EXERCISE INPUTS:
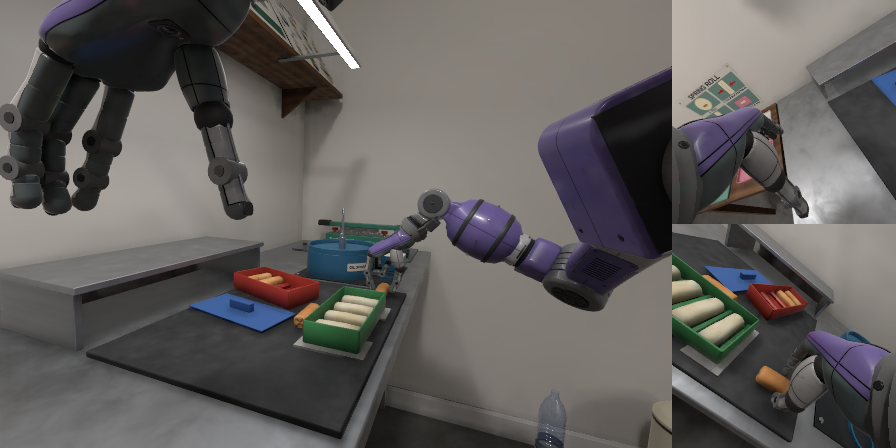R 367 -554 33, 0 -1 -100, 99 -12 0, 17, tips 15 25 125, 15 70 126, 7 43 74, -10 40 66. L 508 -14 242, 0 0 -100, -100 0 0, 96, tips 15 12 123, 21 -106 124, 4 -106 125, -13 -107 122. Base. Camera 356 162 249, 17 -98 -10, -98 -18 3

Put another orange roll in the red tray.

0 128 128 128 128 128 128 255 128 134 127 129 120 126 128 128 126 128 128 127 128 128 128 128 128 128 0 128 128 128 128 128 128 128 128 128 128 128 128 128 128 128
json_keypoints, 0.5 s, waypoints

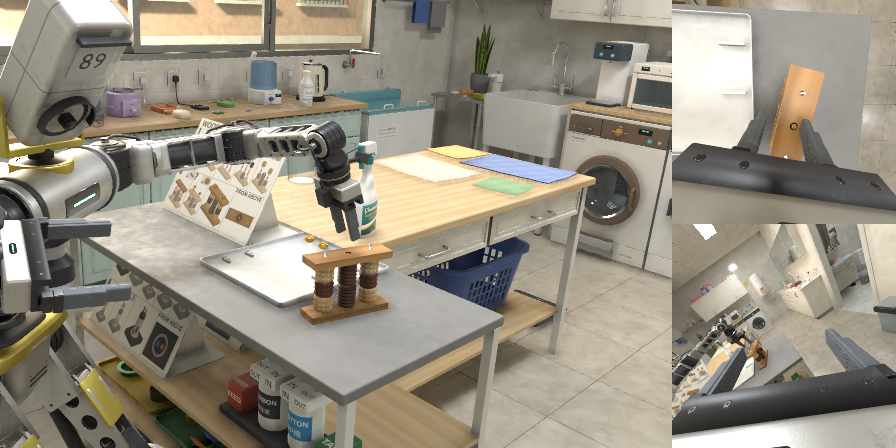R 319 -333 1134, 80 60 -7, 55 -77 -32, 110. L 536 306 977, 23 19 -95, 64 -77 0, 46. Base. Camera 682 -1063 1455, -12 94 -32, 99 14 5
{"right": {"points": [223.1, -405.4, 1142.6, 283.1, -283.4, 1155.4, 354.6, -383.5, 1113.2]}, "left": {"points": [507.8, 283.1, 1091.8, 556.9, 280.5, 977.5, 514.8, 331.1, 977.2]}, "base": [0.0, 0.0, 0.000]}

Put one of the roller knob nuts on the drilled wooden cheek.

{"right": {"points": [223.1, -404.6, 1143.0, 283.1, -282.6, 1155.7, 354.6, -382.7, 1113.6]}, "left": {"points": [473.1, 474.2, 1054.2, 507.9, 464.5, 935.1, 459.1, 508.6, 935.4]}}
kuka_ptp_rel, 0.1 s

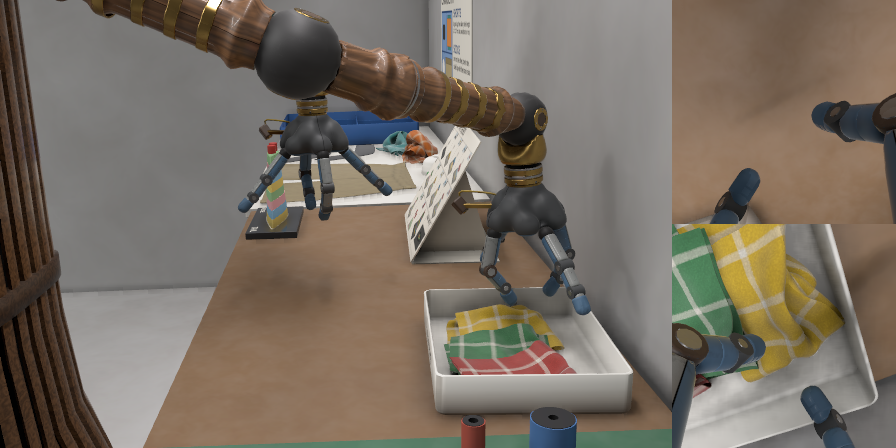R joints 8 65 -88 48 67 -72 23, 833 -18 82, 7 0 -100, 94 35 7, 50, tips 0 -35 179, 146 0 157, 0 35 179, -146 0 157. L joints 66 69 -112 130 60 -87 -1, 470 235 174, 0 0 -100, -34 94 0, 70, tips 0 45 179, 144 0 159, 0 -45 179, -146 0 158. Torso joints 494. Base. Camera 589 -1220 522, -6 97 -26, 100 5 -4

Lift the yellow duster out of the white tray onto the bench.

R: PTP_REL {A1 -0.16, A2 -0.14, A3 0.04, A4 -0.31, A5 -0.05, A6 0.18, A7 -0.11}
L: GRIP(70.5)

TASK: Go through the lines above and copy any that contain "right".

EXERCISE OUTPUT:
{"right": {"points": [223.1, -405.4, 1142.6, 283.1, -283.4, 1155.4, 354.6, -383.5, 1113.2]}, "left": {"points": [507.8, 283.1, 1091.8, 556.9, 280.5, 977.5, 514.8, 331.1, 977.2]}, "base": [0.0, 0.0, 0.000]}
{"right": {"points": [223.1, -404.6, 1143.0, 283.1, -282.6, 1155.7, 354.6, -382.7, 1113.6]}, "left": {"points": [473.1, 474.2, 1054.2, 507.9, 464.5, 935.1, 459.1, 508.6, 935.4]}}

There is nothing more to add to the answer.